The study utilizes Sprague-Dawley rats across 11 separate arms to quantify pharmacokinetic performance over an 8-24 hour post-dosing period. A key objective is to evaluate innovative alternative formulations to SNAC (salcaprozate sodium), currently used by Novo Nordisk in oral Rybelsus and Wegovy products. Lexaria has filed three new patent applications anticipating technological improvements in this area. The study will also measure drug concentrations in the brain, leveraging DehydraTECH's evidenced superior absorption into brain tissue.

Separately, Lexaria received its first Australian patent grant (#2023302884) in Family #21 for Pharmaceutical Compositions and Methods for Treating Hypertension on June 11, 2026. This is the company's 7th patent in this family, with a term until April 25, 2043. The company holds a robust intellectual property portfolio with 66 patents granted worldwide.

Study Design and Funding

The study includes one reference arm using an existing DHT-sema composition and another using an existing DHT-CBD composition. Lexaria will use proprietary historical data from these reference arms as baseline comparators. The study is fully funded from existing corporate resources.

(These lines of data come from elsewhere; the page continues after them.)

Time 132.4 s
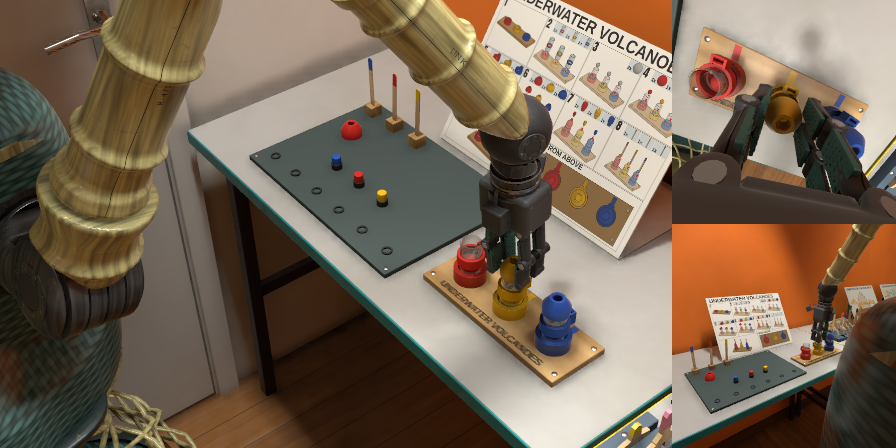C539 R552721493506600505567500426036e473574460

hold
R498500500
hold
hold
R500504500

Patent Portfolio Expansion

The recent Australian grant adds to Lexaria's global patent holdings. The company continues to pursue business development opportunities with commercial partners for its DehydraTECH technology, which aims to improve bio-absorption and reduce side effects.

How will the results from the GLP-1-A26-1 study influence potential licensing negotiations with major pharmaceutical manufacturers?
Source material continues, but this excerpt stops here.